While this mechanism is well-characterized at the cellular level, large-scale clinical trials specifically measuring fat loss outcomes in humans are still limited. The evidence is promising but should be considered emerging until confirmed by additional controlled human studies.
What Has Not Been Fully Tested
Transparency about limitations is as important as presenting the evidence.
Most PBM research has been conducted at specific wavelengths (typically 630–670 nm and 800–850 nm), specific doses, and specific treatment durations. Results at one set of parameters don't automatically apply to different parameters. The biphasic dose response means that more isn't always better.
The gut microbiome research (Mechanism 12) has produced consistent directional findings across animal models and small human studies, but controlled human trials with microbiome composition as a primary endpoint haven't yet been published. This is a rapidly developing area where the preclinical evidence has outpaced clinical confirmation, a normal pattern in translational science.
In the Höfling thyroid studies, the antibody reduction and vascularization improvement observed at nine months didn't persist at the six-year follow-up, and the absolute medication dose in the laser group gradually increased over time. The persistent advantage over the placebo group reflected both a residual treatment effect and progressive disease worsening in untreated patients. The authors recommend periodic retreatment to maintain optimal results.
The Marashian et al. COVID-19 cytokine study, while showing dramatic reductions in inflammatory markers, was sized as a pilot trial to detect signal rather than confirm efficacy. Independent replication with larger cohorts will strengthen the evidence.
Most studies on autoimmune conditions (thyroid, inflammatory bowel disease) involve relatively small sample sizes.
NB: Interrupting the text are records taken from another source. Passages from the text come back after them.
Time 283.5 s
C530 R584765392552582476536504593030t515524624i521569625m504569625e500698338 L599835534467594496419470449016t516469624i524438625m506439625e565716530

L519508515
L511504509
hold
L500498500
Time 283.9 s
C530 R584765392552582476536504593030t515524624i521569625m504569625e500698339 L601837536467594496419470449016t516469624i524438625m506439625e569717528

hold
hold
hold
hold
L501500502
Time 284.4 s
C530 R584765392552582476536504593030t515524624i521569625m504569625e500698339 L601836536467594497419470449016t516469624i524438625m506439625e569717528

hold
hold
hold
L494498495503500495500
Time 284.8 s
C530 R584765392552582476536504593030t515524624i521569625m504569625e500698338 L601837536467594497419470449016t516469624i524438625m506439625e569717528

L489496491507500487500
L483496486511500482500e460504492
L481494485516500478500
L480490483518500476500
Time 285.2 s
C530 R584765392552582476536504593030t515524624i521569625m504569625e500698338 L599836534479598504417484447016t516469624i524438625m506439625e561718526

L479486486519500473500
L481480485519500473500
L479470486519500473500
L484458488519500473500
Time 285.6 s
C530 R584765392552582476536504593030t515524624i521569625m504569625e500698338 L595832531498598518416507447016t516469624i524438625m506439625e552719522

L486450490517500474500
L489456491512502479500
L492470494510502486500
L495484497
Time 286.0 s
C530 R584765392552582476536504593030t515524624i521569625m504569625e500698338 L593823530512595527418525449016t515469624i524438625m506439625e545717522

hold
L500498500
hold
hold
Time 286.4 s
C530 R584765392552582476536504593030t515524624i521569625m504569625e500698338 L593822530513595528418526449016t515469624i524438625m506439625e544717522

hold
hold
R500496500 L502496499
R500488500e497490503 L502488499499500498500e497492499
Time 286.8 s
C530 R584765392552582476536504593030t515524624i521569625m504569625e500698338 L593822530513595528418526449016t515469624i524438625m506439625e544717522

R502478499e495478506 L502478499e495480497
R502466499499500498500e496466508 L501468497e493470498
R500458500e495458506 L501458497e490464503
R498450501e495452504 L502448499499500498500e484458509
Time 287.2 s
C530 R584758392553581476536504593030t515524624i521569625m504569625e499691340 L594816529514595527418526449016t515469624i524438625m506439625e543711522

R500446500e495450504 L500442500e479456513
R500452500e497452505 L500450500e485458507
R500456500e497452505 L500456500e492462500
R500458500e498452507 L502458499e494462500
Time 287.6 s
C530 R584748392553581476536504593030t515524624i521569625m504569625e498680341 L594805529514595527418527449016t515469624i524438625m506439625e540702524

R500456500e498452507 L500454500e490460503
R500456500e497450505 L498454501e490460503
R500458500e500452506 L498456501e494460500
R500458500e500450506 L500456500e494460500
The results are consistently positive and mechanistically coherent, but independent replication with larger cohorts will strengthen the evidence further.
PBM is a complement to, not a replacement for, appropriate medical care. People with serious health conditions should work with their healthcare providers to determine whether red light therapy is an appropriate addition to their treatment plan.
Is Red Light Therapy Right for You?
The biological case for red light therapy is built on 15 distinct, peer-reviewed mechanisms operating across every major tissue type in the body. It's a multi-pathway intervention that enhances cellular energy, reduces inflammation, accelerates tissue repair, modulates the immune system, supports nerve and brain health, and reshapes the gut microbiome.
The people most likely to benefit are those dealing with chronic pain and inflammation (especially musculoskeletal conditions), anyone recovering from injury or surgery, people with neuropathy or nerve-related conditions, those with thyroid autoimmunity, athletes seeking faster recovery and reduced muscle soreness, and individuals managing age-related health decline.
The evidence is strong in some areas and still building in others, and this article has been transparent about which is which. You now have the information to decide for yourself whether red light therapy is worth exploring for your situation.